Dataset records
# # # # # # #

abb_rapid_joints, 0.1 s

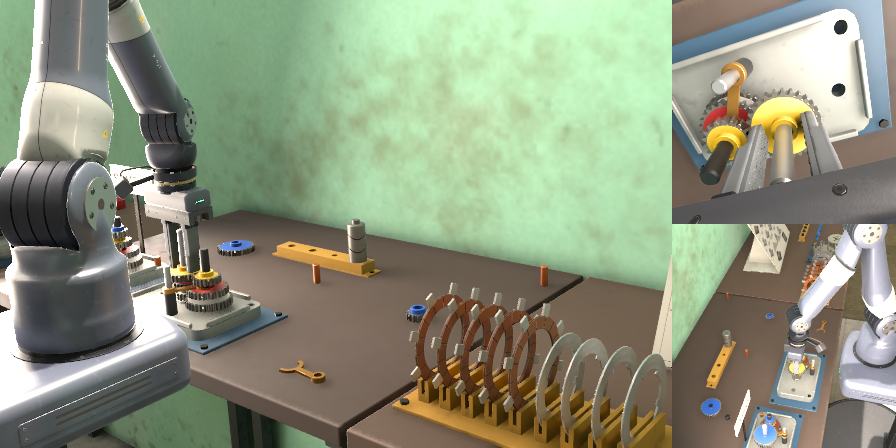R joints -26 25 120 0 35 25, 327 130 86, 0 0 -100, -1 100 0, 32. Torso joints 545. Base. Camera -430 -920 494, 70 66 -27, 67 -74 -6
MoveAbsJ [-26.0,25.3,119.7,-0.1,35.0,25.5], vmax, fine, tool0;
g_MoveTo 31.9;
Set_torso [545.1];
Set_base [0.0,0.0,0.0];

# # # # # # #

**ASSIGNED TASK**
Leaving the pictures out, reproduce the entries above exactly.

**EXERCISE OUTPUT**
abb_rapid_joints, 0.1 s

R joints -26 25 120 0 35 25, 327 130 86, 0 0 -100, -1 100 0, 32. Torso joints 545. Base. Camera -430 -920 494, 70 66 -27, 67 -74 -6
MoveAbsJ [-26.0,25.3,119.7,-0.1,35.0,25.5], vmax, fine, tool0;
g_MoveTo 31.9;
Set_torso [545.1];
Set_base [0.0,0.0,0.0];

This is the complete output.